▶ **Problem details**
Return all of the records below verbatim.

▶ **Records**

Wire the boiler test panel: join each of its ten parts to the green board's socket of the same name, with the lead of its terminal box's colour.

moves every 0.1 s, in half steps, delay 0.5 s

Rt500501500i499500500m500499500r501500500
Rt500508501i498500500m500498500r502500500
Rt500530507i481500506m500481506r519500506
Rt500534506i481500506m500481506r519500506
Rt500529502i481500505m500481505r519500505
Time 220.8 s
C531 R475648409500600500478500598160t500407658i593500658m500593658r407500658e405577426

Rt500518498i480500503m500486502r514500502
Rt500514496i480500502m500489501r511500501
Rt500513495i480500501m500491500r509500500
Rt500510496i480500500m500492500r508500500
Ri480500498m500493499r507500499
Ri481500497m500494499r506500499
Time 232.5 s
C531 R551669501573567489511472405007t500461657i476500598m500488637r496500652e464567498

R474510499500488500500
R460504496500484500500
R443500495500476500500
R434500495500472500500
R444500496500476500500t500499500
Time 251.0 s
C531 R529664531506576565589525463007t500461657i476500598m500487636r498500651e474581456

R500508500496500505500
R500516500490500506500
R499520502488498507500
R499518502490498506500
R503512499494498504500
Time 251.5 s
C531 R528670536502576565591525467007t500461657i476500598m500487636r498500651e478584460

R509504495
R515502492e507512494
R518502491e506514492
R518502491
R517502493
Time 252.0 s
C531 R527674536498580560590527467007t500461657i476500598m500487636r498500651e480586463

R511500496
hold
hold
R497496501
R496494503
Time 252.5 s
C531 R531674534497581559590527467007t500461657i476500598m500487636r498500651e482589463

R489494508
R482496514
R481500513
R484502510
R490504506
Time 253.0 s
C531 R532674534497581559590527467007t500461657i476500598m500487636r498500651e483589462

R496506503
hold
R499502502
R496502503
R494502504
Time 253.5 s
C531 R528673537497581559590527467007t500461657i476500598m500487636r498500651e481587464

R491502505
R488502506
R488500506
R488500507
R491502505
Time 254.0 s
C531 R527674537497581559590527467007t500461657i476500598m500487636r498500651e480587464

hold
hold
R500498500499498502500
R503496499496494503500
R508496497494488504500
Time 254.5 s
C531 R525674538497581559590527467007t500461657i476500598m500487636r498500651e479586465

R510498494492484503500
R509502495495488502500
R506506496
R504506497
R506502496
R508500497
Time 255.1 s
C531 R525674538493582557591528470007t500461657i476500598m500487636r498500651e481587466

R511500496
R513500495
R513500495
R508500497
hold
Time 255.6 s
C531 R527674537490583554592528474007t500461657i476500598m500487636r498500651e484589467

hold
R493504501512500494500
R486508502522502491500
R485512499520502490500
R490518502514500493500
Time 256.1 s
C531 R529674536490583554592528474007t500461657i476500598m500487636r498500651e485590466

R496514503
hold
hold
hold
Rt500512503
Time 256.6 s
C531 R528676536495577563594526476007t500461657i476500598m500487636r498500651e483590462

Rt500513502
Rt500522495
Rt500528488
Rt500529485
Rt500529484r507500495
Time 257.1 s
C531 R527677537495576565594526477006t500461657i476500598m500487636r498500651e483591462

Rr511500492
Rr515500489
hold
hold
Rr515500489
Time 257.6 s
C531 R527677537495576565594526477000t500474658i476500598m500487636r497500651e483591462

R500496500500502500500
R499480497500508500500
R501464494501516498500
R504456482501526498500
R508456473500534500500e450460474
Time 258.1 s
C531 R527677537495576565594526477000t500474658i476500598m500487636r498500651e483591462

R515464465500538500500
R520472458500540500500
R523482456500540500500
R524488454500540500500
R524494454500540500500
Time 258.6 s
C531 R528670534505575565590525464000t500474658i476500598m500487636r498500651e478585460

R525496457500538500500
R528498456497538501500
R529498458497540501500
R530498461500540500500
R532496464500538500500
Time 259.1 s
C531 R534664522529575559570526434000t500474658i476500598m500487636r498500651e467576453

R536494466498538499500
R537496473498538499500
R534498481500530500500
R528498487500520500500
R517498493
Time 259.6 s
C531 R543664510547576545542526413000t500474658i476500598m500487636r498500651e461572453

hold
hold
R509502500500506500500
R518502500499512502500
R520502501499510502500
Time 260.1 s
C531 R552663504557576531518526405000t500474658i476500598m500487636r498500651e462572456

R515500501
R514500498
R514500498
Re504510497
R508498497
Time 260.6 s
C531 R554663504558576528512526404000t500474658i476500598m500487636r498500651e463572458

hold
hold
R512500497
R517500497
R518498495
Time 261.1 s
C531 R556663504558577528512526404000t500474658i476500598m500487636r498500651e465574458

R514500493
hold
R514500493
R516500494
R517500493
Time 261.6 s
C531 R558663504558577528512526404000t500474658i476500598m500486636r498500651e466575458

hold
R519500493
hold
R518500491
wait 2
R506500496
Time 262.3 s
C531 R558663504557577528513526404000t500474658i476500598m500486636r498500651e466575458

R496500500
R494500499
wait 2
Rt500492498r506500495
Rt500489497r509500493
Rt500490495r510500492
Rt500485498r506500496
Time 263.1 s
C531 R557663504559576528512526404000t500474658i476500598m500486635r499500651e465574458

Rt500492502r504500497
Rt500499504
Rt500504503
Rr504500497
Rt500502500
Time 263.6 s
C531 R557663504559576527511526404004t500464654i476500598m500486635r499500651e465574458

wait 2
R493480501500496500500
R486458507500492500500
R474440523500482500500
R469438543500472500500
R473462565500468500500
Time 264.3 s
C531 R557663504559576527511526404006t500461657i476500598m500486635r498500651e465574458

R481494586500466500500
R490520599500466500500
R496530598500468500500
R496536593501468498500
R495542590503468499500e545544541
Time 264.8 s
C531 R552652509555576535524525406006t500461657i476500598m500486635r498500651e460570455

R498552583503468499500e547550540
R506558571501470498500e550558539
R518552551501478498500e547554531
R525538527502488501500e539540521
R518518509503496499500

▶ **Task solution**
Wire the boiler test panel: join each of its ten parts to the green board's socket of the same name, with the lead of its terminal box's colour.

moves every 0.1 s, in half steps, delay 0.5 s

Rt500501500i499500500m500499500r501500500
Rt500508501i498500500m500498500r502500500
Rt500530507i481500506m500481506r519500506
Rt500534506i481500506m500481506r519500506
Rt500529502i481500505m500481505r519500505
Time 220.8 s
C531 R475648409500600500478500598160t500407658i593500658m500593658r407500658e405577426

Rt500518498i480500503m500486502r514500502
Rt500514496i480500502m500489501r511500501
Rt500513495i480500501m500491500r509500500
Rt500510496i480500500m500492500r508500500
Ri480500498m500493499r507500499
Ri481500497m500494499r506500499
Time 232.5 s
C531 R551669501573567489511472405007t500461657i476500598m500488637r496500652e464567498

R474510499500488500500
R460504496500484500500
R443500495500476500500
R434500495500472500500
R444500496500476500500t500499500
Time 251.0 s
C531 R529664531506576565589525463007t500461657i476500598m500487636r498500651e474581456

R500508500496500505500
R500516500490500506500
R499520502488498507500
R499518502490498506500
R503512499494498504500
Time 251.5 s
C531 R528670536502576565591525467007t500461657i476500598m500487636r498500651e478584460

R509504495
R515502492e507512494
R518502491e506514492
R518502491
R517502493
Time 252.0 s
C531 R527674536498580560590527467007t500461657i476500598m500487636r498500651e480586463

R511500496
hold
hold
R497496501
R496494503
Time 252.5 s
C531 R531674534497581559590527467007t500461657i476500598m500487636r498500651e482589463

R489494508
R482496514
R481500513
R484502510
R490504506
Time 253.0 s
C531 R532674534497581559590527467007t500461657i476500598m500487636r498500651e483589462

R496506503
hold
R499502502
R496502503
R494502504
Time 253.5 s
C531 R528673537497581559590527467007t500461657i476500598m500487636r498500651e481587464

R491502505
R488502506
R488500506
R488500507
R491502505
Time 254.0 s
C531 R527674537497581559590527467007t500461657i476500598m500487636r498500651e480587464

hold
hold
R500498500499498502500
R503496499496494503500
R508496497494488504500
Time 254.5 s
C531 R525674538497581559590527467007t500461657i476500598m500487636r498500651e479586465

R510498494492484503500
R509502495495488502500
R506506496
R504506497
R506502496
R508500497
Time 255.1 s
C531 R525674538493582557591528470007t500461657i476500598m500487636r498500651e481587466

R511500496
R513500495
R513500495
R508500497
hold
Time 255.6 s
C531 R527674537490583554592528474007t500461657i476500598m500487636r498500651e484589467

hold
R493504501512500494500
R486508502522502491500
R485512499520502490500
R490518502514500493500
Time 256.1 s
C531 R529674536490583554592528474007t500461657i476500598m500487636r498500651e485590466

R496514503
hold
hold
hold
Rt500512503
Time 256.6 s
C531 R528676536495577563594526476007t500461657i476500598m500487636r498500651e483590462

Rt500513502
Rt500522495
Rt500528488
Rt500529485
Rt500529484r507500495
Time 257.1 s
C531 R527677537495576565594526477006t500461657i476500598m500487636r498500651e483591462

Rr511500492
Rr515500489
hold
hold
Rr515500489
Time 257.6 s
C531 R527677537495576565594526477000t500474658i476500598m500487636r497500651e483591462

R500496500500502500500
R499480497500508500500
R501464494501516498500
R504456482501526498500
R508456473500534500500e450460474
Time 258.1 s
C531 R527677537495576565594526477000t500474658i476500598m500487636r498500651e483591462

R515464465500538500500
R520472458500540500500
R523482456500540500500
R524488454500540500500
R524494454500540500500
Time 258.6 s
C531 R528670534505575565590525464000t500474658i476500598m500487636r498500651e478585460

R525496457500538500500
R528498456497538501500
R529498458497540501500
R530498461500540500500
R532496464500538500500
Time 259.1 s
C531 R534664522529575559570526434000t500474658i476500598m500487636r498500651e467576453

R536494466498538499500
R537496473498538499500
R534498481500530500500
R528498487500520500500
R517498493
Time 259.6 s
C531 R543664510547576545542526413000t500474658i476500598m500487636r498500651e461572453

hold
hold
R509502500500506500500
R518502500499512502500
R520502501499510502500
Time 260.1 s
C531 R552663504557576531518526405000t500474658i476500598m500487636r498500651e462572456

R515500501
R514500498
R514500498
Re504510497
R508498497
Time 260.6 s
C531 R554663504558576528512526404000t500474658i476500598m500487636r498500651e463572458

hold
hold
R512500497
R517500497
R518498495
Time 261.1 s
C531 R556663504558577528512526404000t500474658i476500598m500487636r498500651e465574458

R514500493
hold
R514500493
R516500494
R517500493
Time 261.6 s
C531 R558663504558577528512526404000t500474658i476500598m500486636r498500651e466575458

hold
R519500493
hold
R518500491
wait 2
R506500496
Time 262.3 s
C531 R558663504557577528513526404000t500474658i476500598m500486636r498500651e466575458

R496500500
R494500499
wait 2
Rt500492498r506500495
Rt500489497r509500493
Rt500490495r510500492
Rt500485498r506500496
Time 263.1 s
C531 R557663504559576528512526404000t500474658i476500598m500486635r499500651e465574458

Rt500492502r504500497
Rt500499504
Rt500504503
Rr504500497
Rt500502500
Time 263.6 s
C531 R557663504559576527511526404004t500464654i476500598m500486635r499500651e465574458

wait 2
R493480501500496500500
R486458507500492500500
R474440523500482500500
R469438543500472500500
R473462565500468500500
Time 264.3 s
C531 R557663504559576527511526404006t500461657i476500598m500486635r498500651e465574458

R481494586500466500500
R490520599500466500500
R496530598500468500500
R496536593501468498500
R495542590503468499500e545544541
Time 264.8 s
C531 R552652509555576535524525406006t500461657i476500598m500486635r498500651e460570455

R498552583503468499500e547550540
R506558571501470498500e550558539
R518552551501478498500e547554531
R525538527502488501500e539540521
R518518509503496499500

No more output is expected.